MINISTER FOR IMMIGRATION & MULTICULTURAL & INDIGENOUS AFFAIRS

Respondent

REASONS FOR JUDGMENT

  1. This case came before me for hearing on 20 October 2003.  The applicant did not appear and I made orders dismissing the proceedings pursuant to Order 32 Rule 2(1)(c) of the Federal Court Rules.  These rules provide that where a case is dismissed in this manner an applicant may make a further application to the court to set aside the order so that his case can be heard: Order 32 Rule 2(2).  The applicant in these proceedings has done exactly that.  He has filed an affidavit in which he candidly admits to being in error concerning the date of the hearing which he thought was 22 October and not 20 October.  He has apologised for that error.

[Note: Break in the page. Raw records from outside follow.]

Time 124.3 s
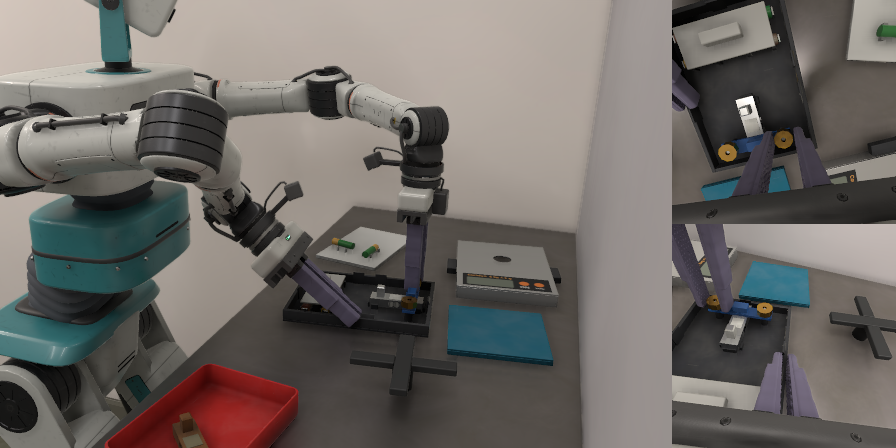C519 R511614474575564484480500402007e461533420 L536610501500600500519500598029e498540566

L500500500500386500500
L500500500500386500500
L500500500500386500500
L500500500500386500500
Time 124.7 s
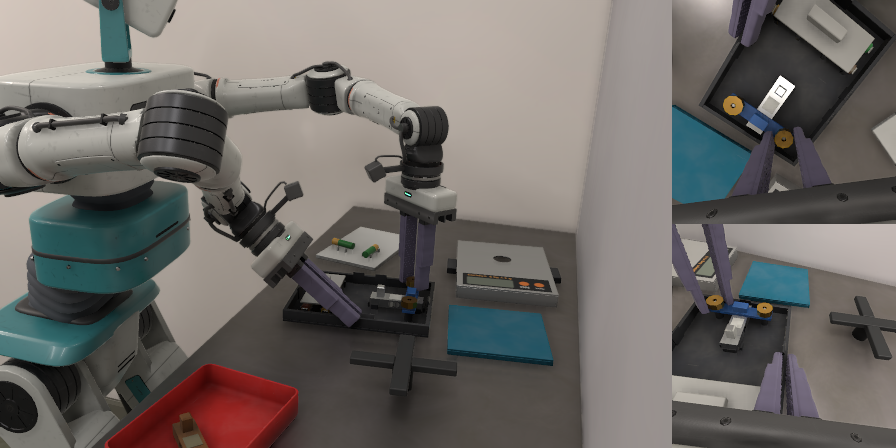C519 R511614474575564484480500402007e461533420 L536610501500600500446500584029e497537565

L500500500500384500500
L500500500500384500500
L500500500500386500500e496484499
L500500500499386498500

  2. What the applicant has not done is to persuade me in any way that there would be some utility in rehearing, or hearing for the first time, his case.  He has not indicated to me why he did not comply with the orders of the registrar requiring him to file an amended application and an affidavit in support.  And when I asked him what his complaint was concerning the decision of the Tribunal he made it clear that his complaint related to the fact that he believed that the proceedings had been pre-judged. 

  3. Pre-judgment is a form of bias and is a very serious matter.  As the High Court said in MIMIA v Jia [2001] HCA 17:

    “Bias in the form of pre-judgment occurs where the decision maker is so committed to a conclusion already formed as to be incapable of alternation whatever evidence or arguments may be presented.”

    The court later went on to say that:

    A party asserting actual bias on the part of a decision maker carries a heavy onus.  The allegation must be clearly made and distinctly proved.”  (Gleeson CJ and Gummow J at [69] and Kirby J at [127]).  

  4. The applicant's evidence for the allegation that he has made is that the Tribunal told him at the end of the hearing that it had decided the case against him.  It presented him with a letter which said just that.  The Tribunal provided fully argued reasons for decision some four days later.  The decision which the Tribunal came to was that it was not satisfied that the applicant was a person to whom Australia had protection obligations because it was not satisfied that he had a well founded fear of persecution for a convention reason.  At [CB93] the Tribunal says:

    “Apart from the matters I have dealt with above, there are several other indicators that the applicant did not fear persecution: he obtained a passport in his own name without difficulty in June 1996, which indicates that he did not fear detection;  he did not leave Bangladesh until 52 months after the issue of the passport, which shows that he was in no hurry to leave;  when he left Bangladesh he left legally and by using a passport in his own name, which again shows that he did not fear detection;  and he did not lodge a protection application until six weeks after he left his country, which shows an absence of anxiety for his fate.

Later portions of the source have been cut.